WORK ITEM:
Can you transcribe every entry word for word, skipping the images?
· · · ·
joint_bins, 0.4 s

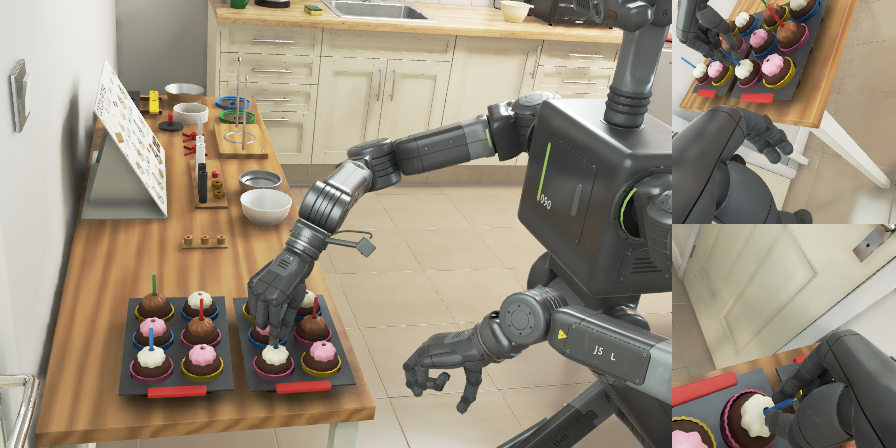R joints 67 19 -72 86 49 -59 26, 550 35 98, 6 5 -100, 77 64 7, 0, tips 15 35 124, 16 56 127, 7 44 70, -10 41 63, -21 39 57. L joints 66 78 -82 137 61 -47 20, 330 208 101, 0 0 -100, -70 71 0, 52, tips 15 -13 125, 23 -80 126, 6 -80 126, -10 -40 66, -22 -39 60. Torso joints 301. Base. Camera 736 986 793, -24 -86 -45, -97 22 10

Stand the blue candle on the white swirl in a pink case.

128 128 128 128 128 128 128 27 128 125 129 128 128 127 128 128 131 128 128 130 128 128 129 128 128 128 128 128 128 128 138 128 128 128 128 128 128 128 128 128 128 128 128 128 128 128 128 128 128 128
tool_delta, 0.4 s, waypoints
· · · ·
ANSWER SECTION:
joint_bins, 0.4 s

R joints 67 19 -72 86 49 -59 26, 550 35 98, 6 5 -100, 77 64 7, 0, tips 15 35 124, 16 56 127, 7 44 70, -10 41 63, -21 39 57. L joints 66 78 -82 137 61 -47 20, 330 208 101, 0 0 -100, -70 71 0, 52, tips 15 -13 125, 23 -80 126, 6 -80 126, -10 -40 66, -22 -39 60. Torso joints 301. Base. Camera 736 986 793, -24 -86 -45, -97 22 10

Stand the blue candle on the white swirl in a pink case.

128 128 128 128 128 128 128 27 128 125 129 128 128 127 128 128 131 128 128 130 128 128 129 128 128 128 128 128 128 128 138 128 128 128 128 128 128 128 128 128 128 128 128 128 128 128 128 128 128 128
tool_delta, 0.4 s, waypoints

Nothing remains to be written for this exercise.